California Health and Human Services Agency

Agency overview
- Jurisdiction: California
- Headquarters: 1600 Ninth Street Sacramento, CA 95814 38°34′26″N 121°29′53″W﻿ / ﻿38.57384°N 121.49800°W
- Employees: 33,000
- Annual budget: US$ 88.2 billion (2011)
- Agency executive: Mark Ghaly, Secretary;
- Website: chhs.ca.gov

= California Health and Human Services Agency =

California state government agency

The California Health and Human Services Agency (CHHS) is the state agency tasked with administration and oversight of "state and federal programs for health care, social services, public assistance and rehabilitation" in the U.S. state of California. The agency is headed by the Secretary of the California Health and Human Services Agency, with headquarters in Sacramento. Many of the laws in the California Health and Safety Code are enforced by CHHS components.

On March 6, 2019, Governor Gavin Newsom nominated Mark Ghaly to be Secretary of CHHS. The California State Senate unanimously confirmed Ghaly on June 17, 2019. Ghaly previously served as the director of health and social impact for Los Angeles County, deputy director of the Los Angeles County Department of Health Services, and medical director of the San Francisco Department of Public Health’s Southeast Health Center. Ghaly earned his doctorate of medicine degree from Harvard Medical School and a master of public health degree from the Harvard T.H. Chan School of Public Health.
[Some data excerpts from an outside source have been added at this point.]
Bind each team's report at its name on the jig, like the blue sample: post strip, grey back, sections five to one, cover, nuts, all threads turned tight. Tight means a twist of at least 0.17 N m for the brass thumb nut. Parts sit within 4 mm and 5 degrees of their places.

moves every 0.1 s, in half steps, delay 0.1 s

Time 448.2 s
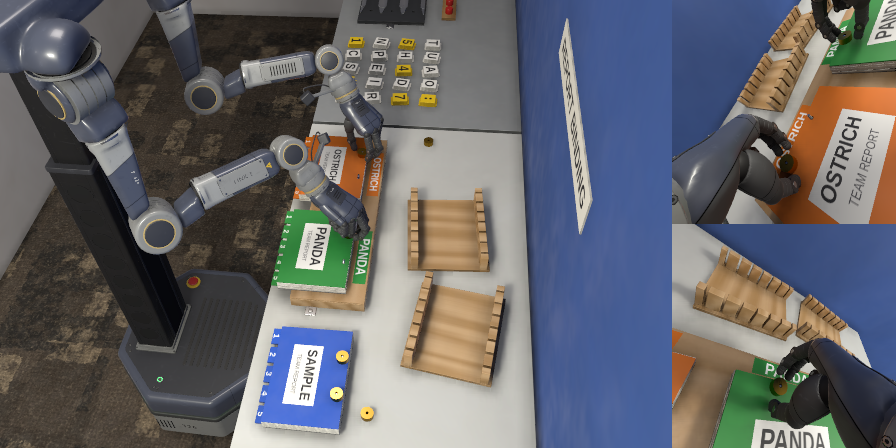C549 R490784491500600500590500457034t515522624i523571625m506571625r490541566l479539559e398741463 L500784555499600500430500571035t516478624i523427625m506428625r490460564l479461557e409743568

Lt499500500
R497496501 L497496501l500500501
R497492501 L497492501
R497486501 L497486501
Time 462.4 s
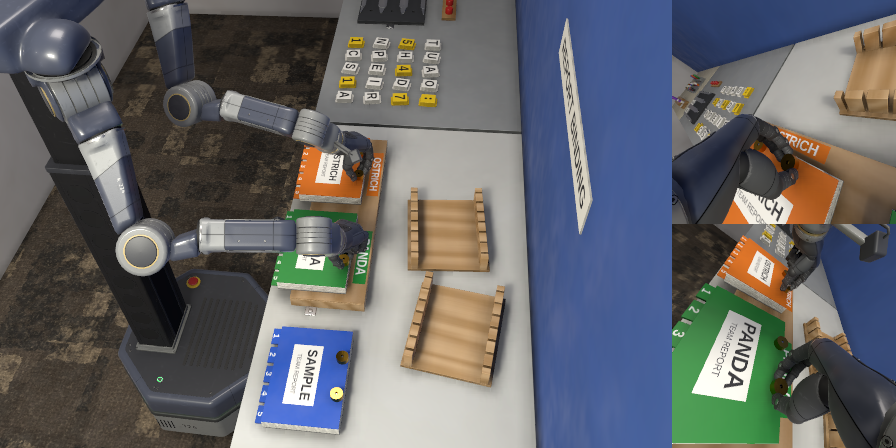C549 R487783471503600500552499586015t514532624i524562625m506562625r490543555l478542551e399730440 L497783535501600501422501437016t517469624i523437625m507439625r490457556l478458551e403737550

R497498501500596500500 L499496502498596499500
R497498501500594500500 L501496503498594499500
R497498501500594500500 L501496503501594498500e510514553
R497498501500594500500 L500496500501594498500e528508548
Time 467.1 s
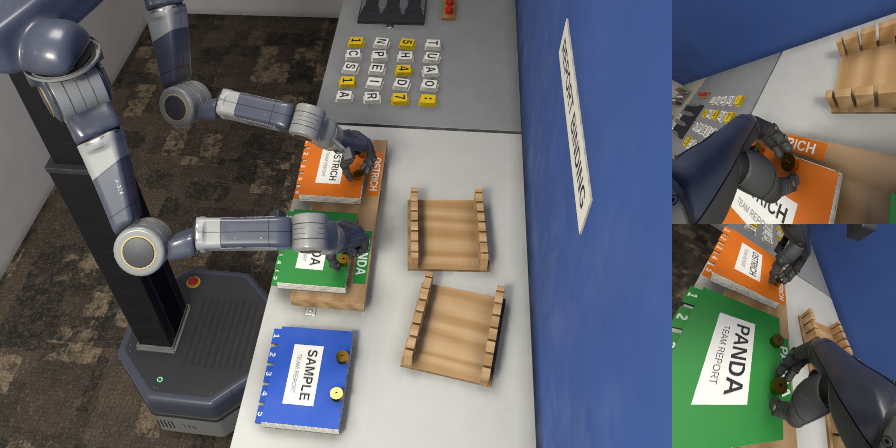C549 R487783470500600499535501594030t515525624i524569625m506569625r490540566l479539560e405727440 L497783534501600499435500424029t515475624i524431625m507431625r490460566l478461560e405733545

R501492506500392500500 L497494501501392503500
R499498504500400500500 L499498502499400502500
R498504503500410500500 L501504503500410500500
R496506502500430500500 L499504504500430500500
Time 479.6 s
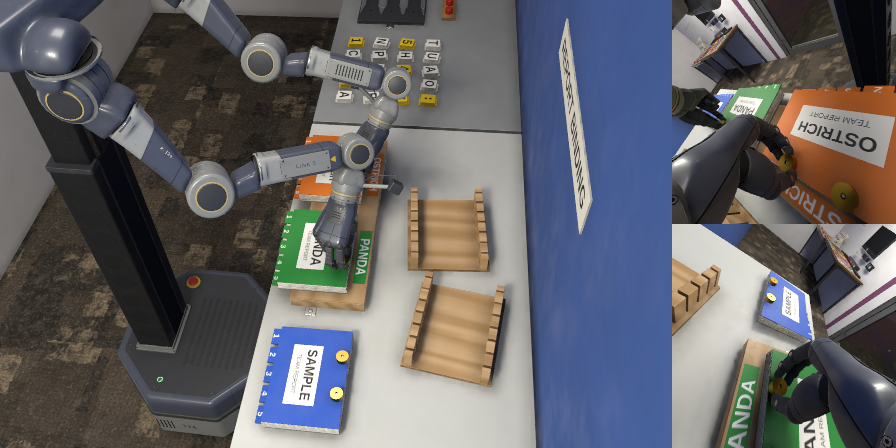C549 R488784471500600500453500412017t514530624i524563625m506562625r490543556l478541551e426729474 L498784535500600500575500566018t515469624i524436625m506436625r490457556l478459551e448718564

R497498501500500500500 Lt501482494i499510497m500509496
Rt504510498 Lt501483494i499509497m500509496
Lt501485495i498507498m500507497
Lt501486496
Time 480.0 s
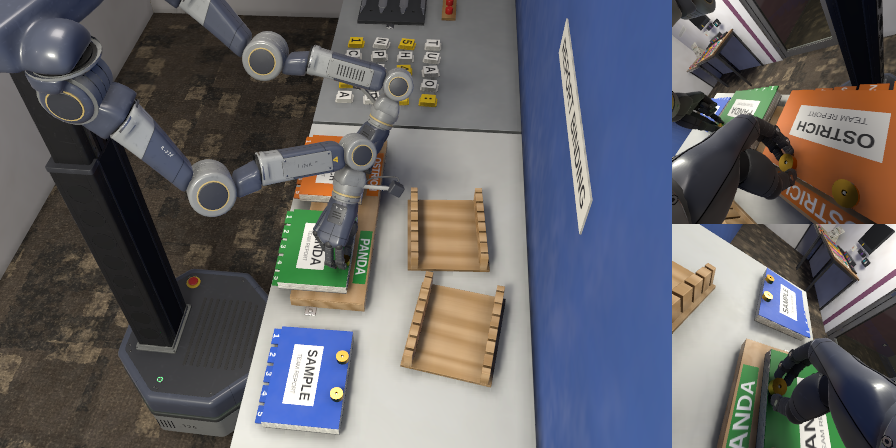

CHHS was created from a reorganization of other California agencies, including the California Health and Welfare Agency which included the California Department of Health Services.

== Organization ==
The agency is divided into various departments and boards:

- California Department of Aging
- California Department of Child Support Services
- California Department of Community Services and Development
- California Department of Developmental Services
- California Emergency Medical Services Authority
- California Department of Health Care Access and Information
- California Department of Health Care Services
- California Department of Managed Health Care
- California Managed Risk Medical Insurance Board
- California Department of Public Health
- California Department of Rehabilitation
- California Department of Social Services
- California Department of State Hospitals
  - CONREP
- California Office of Health Information Integrity (CalOHII)
- California Office of Law Enforcement Support
- California Office of the Patient Advocate - originally created in 2000, it conducts consumer education, provides quality of care scorecards, and reports on consumer questions and complaints
- California Office of Systems Integration
- Office of the California Surgeon General

== Secretaries ==

- Winslow Christian (1963-1964)
- John A. Svahn
- Spencer Williams (1967-1968)
- Lucian Vandegrift (1968-1970)
- James M. Hall (1971-1972)
- Earl Brian (1972-1974)
- James E. Jenkins (1974-1975)
- Mario G. Obledo (1975-1981)
- Douglas X. Patiño (1982)
- David Swoap (1983-1985)
- James Stockdale (1985-1987)
- Cliff Allenby (1987-1991)
- Russell Gould (1991-1993)
- Sandra Smoley (1993-1999)
- Grantland L Johnson (1999-2003)
- S. Kimberly Belshé (2003-2011)
- Diana Dooly (2011-2018)
- Michael Wilkening (2018-2019)
- Mark Ghaly (2019-2024)
- Kim Johnson (2024-present)

== History ==
The agency was originally created in 1961 by Government Code section 12800 as the Human Relations Agency, and renamed to the Health and Welfare Agency in 1972 to and again to its current name in 1998.